Tropospheric ozone is a secondary pollutant having a negative impact on health and environment. To control and minimize such impact the European Community established regulations to promote a clean air all over Europe. However, when an episode is related with natural mechanisms as Stratosphere-Troposphere Exchanges (STE), the benefits of an action plan to minimize precursor emissions are inefficient. Therefore, this work aims to develop a tool to identify the sources of ozone episodes in order to minimize misclassification and thus avoid the implementation of inappropriate air quality plans.

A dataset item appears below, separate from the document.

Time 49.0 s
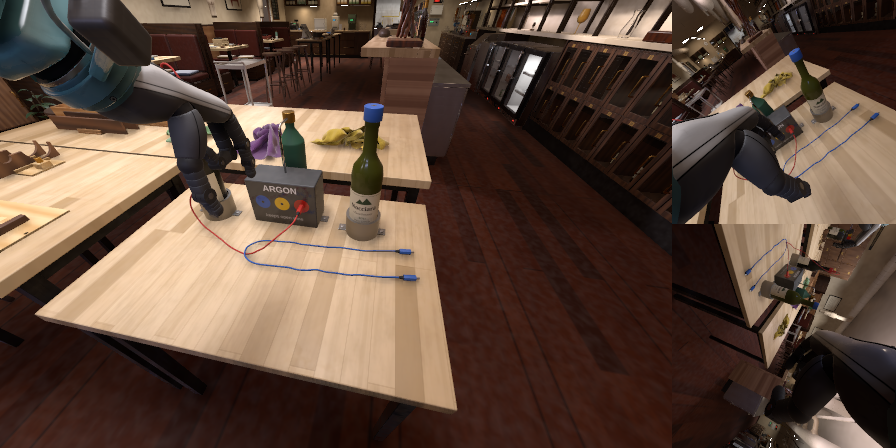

For this purpose, an artificial neural network model - the Multilayer Perceptron - is used as a binary classifier of the source of an ozone episode. Long data series, between 2001 and 2010, considering the ozone precursors, (7)Be activity and meteorological conditions were used. With this model, 2-7% of a mean error was achieved, which is considered as a good generalization. Accuracy measures for imbalanced data are also discussed. The MCC values show a good performance of the model (0.65-0.92). Precision and F1-measure indicate that the model specifies a little better the rare class. Thus, the results demonstrate that such a tool can be used to help authorities in the management of ozone, namely when its thresholds are exceeded due natural causes, as the above mentioned STE. Therefore, the resources used to implement an action plan to minimize ozone precursors could be better managed avoiding the implementation of inappropriate measures.
Copyright © 2014 Elsevier B.V. All rights reserved.

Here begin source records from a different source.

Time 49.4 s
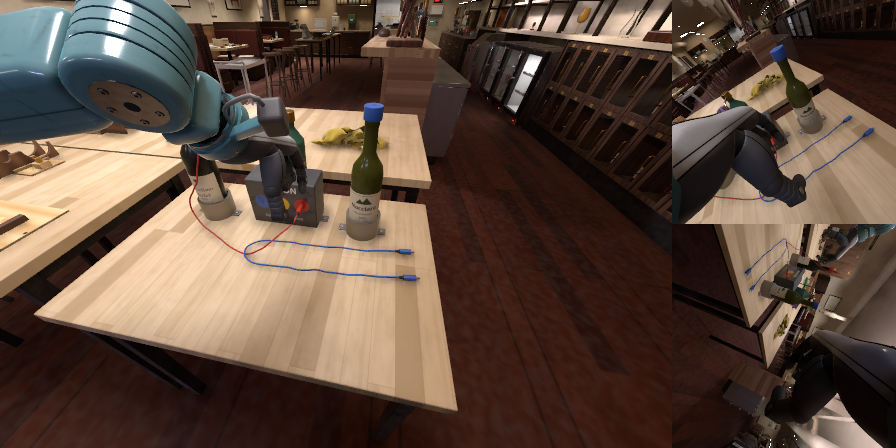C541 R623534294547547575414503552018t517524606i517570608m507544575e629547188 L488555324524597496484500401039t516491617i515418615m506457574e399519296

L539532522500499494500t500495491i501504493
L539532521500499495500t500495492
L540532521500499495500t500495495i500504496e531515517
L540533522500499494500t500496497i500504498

Keywords:  Artificial neural network; Classification; Human health; Ozone; Stratosphere; Troposphere

Mesh:

Substances:

Year:  2014        PMID: 24830932     DOI: 10.1016/j.scitotenv.2014.04.077

Source DB:  PubMed          Journal:  Sci Total Environ        ISSN: 0048-9697            Impact factor:   7.963


  3 in total

1.  Forecasting PM10 in Algiers: efficacy of multilayer perceptron networks.

Authors:  Hamza Abderrahim; Mohammed Reda Chellali; Ahmed Hamou
Journal:  Environ Sci Pollut Res Int       Date:  2015-09-18       Impact factor: 4.223

2.  Artificial neural network models for prediction of daily fine particulate matter concentrations in Algiers.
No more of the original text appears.